The illustrated arrangement 18 comprises two bus systems, namely a first bus system 30, in this case a PCI express bus system, and a second bus system 32, in this case a VME bus system. The second bus system 32 connects the slave cards 20 to the associated masters 22. The first bus

System 30 connects the masters 22 to the CPU 28 via the nodes 24 and the switch 26. The masters 22 provide a bridge between the first bus system 30 and the second bus system 32. Further, the cascading of the first bus system 30 with multiple nodes 24 and a switch 26 can be seen.

FIG. 2 clearly shows that each slave card 20 is assigned a master 22. Thus, a point-to-point communication between slaves 20 and masters 22 is realized. By parallelizing the communication, the arrangement 18 is considerably improved in terms of data transmission rate and latency over known arrangements.

FIG. 3 shows a schematic illustration of a possible construction of a backplane or backplane 40 for VME slaves. The illustration shows a CPU 42, a PCI Express switch 44, and three FPGAs 46. In this embodiment, the VME slaves are each connected to a VME master FPGA, i. the masters are implemented in the FPGAs 46 shown. The FPGAs 46 sit on the back of the back plate 40. The signals from three VME slave cards are always routed to one of the FPGAs 46. The PCI Express signals of the individual FPGAs 46 are routed to the central PCI Express switch 44. This switch 44 is in turn connected to the higher-level CPU.

FIG. 4 shows a VXS printed circuit board or a VXS board 50 in two views. In this case, the printed circuit board 50 has three plugs, namely plug PO (reference numeral 52), plug P1 (reference numeral 54) and plug P2 (reference numeral 56). The plugs P1 54 and P2 56 are for the connection to the VME Bus and the connector PO 52 for the fast serial signals, such as PCI Express, provided. The new standard is primarily applicable to VME cards with six height units. For cards with three height units, the space for the connector PO 52 may be missing. However, this connector PO 52 is not needed in the present invention. The signals of the VME slave cards are routed via the existing VME connectors P1 54 and P2 56.

Claims

claims

1 . Method for connecting slave cards (20) to a first bus system (30), in which signals are transferred from the slave cards (20) via the first bus system (30) to a CPU (28, 42) in which each slave card (20) is assigned a master and a transmission of the signals takes place via a second bus system from each slave card (20) via the assigned master.

2. The method of claim 1, wherein the first bus system (30) is a PCI Express bus system is used.
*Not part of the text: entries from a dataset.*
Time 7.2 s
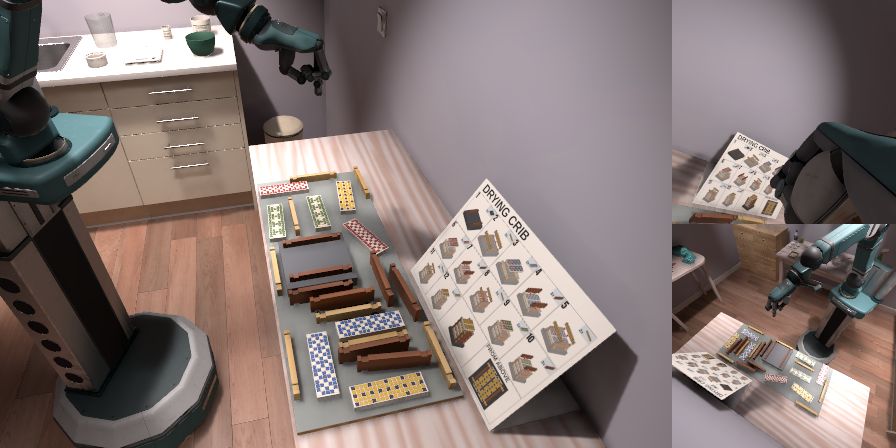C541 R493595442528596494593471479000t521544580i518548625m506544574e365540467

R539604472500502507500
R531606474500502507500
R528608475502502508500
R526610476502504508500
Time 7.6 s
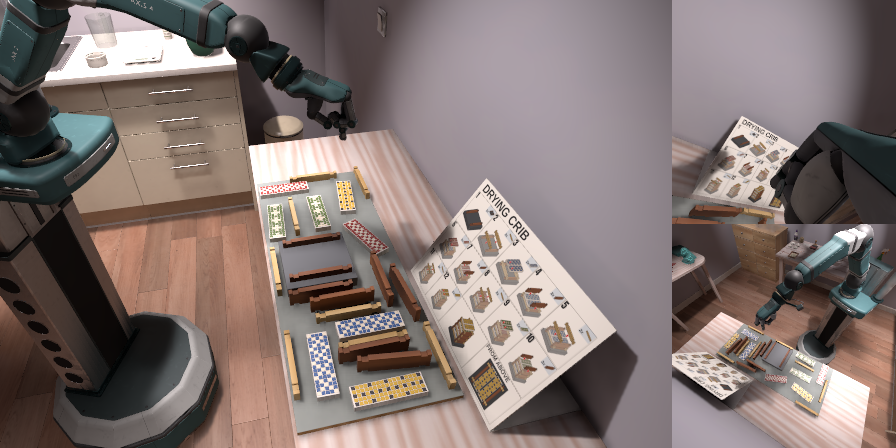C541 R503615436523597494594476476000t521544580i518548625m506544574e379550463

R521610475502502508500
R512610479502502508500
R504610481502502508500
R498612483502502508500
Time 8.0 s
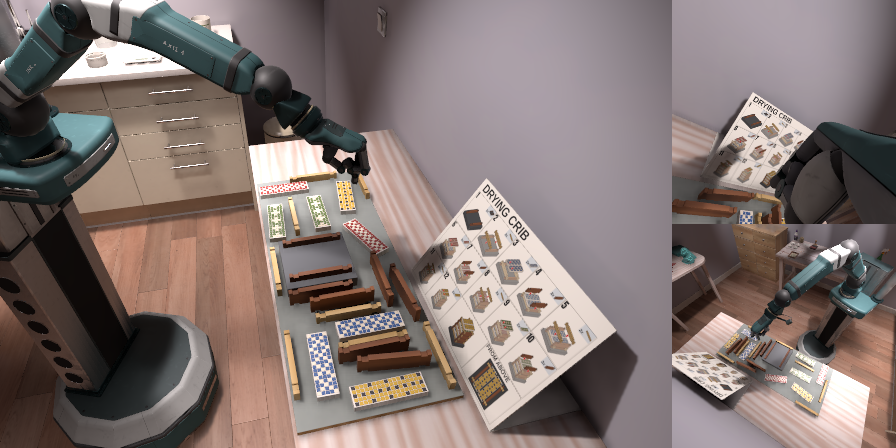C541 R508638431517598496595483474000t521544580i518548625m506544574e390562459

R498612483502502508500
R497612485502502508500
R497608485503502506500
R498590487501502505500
3. The method of claim 1 or 2, wherein the transmission of the signals from the slave cards (20) to the respective masters (22) via a second bus system (32).

4. The method of claim 3, wherein as the second bus system (32) a VME bus system is used.

5. The method of claim 1 or 2, wherein the signals of the slave cards (20) to an FPGA (46) are performed, in which the master (22) are implemented.

6. The method of claim 1, wherein the first bus system has a plurality of nodes and signals from the plurality of nodes are transmitted to a central switch.

7. Electronic arrangement for connecting slave cards (20) to a first bus system (30), in particular for carrying out a method according to one of claims 1 to 6, which is adapted to receive signals from the slave cards (20). via the first bus system (30) to a CPU (28, 42) to pass, each slave card (20) is associated with a master (22), and a Transmission of the signals from each slave card (20) via the associated master (22) takes place.

The electronic device of claim 7, wherein the masters (22) are implemented in an FPGA (46).

9. Computer program with program code means to perform all the steps of a method according to one of claims 1 to 6, when the computer program on a computer or a corresponding Rechenein- unit, in particular in an arrangement (18) according to claim 7 or 8, is executed.

10. Computer program product with program code means which are stored on a computer-readable data carrier to perform all the steps of a method according to one of claims 1 to 6, when the computer program on a computer or a corresponding computing unit, in particular in an arrangement (18) according to claim 7 or 8, is executed.